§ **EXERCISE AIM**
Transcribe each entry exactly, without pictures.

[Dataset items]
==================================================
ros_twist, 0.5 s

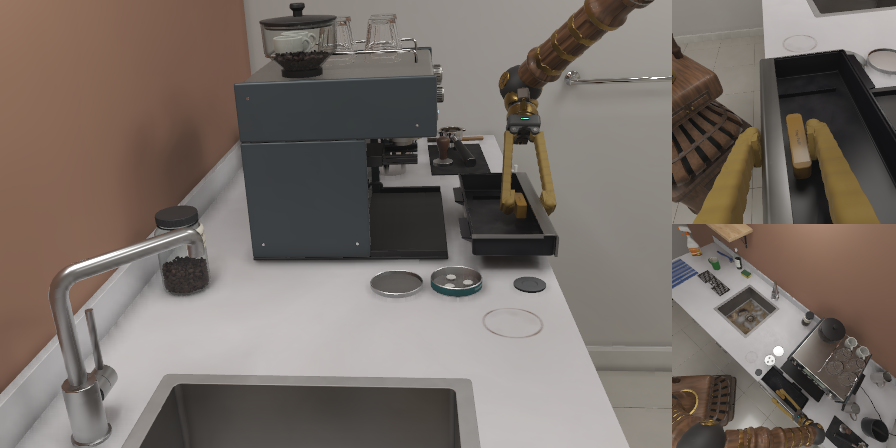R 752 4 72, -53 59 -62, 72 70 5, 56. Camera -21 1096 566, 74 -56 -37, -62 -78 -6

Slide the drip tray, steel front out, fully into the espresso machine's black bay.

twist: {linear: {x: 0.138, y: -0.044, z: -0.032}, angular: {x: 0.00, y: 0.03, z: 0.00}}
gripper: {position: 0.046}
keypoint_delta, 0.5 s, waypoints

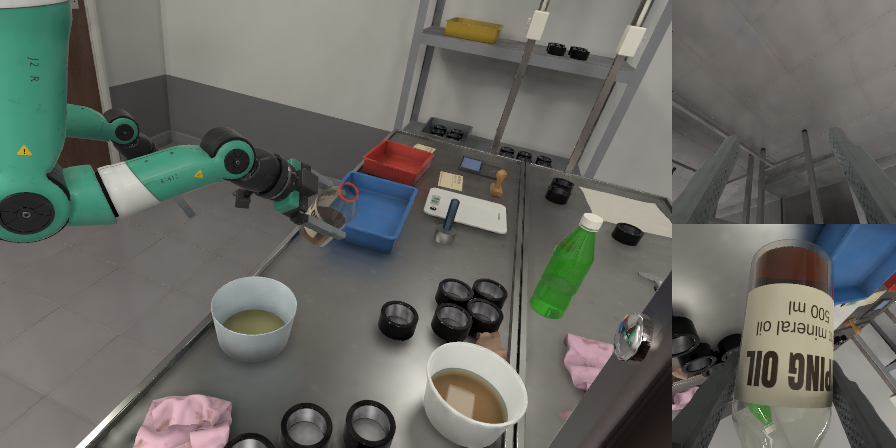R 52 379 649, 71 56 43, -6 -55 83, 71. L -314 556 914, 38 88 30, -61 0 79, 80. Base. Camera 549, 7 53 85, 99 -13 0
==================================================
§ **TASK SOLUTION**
ros_twist, 0.5 s

R 752 4 72, -53 59 -62, 72 70 5, 56. Camera -21 1096 566, 74 -56 -37, -62 -78 -6

Slide the drip tray, steel front out, fully into the espresso machine's black bay.

twist: {linear: {x: 0.138, y: -0.044, z: -0.032}, angular: {x: 0.00, y: 0.03, z: 0.00}}
gripper: {position: 0.046}
keypoint_delta, 0.5 s, waypoints

R 52 379 649, 71 56 43, -6 -55 83, 71. L -314 556 914, 38 88 30, -61 0 79, 80. Base. Camera 549, 7 53 85, 99 -13 0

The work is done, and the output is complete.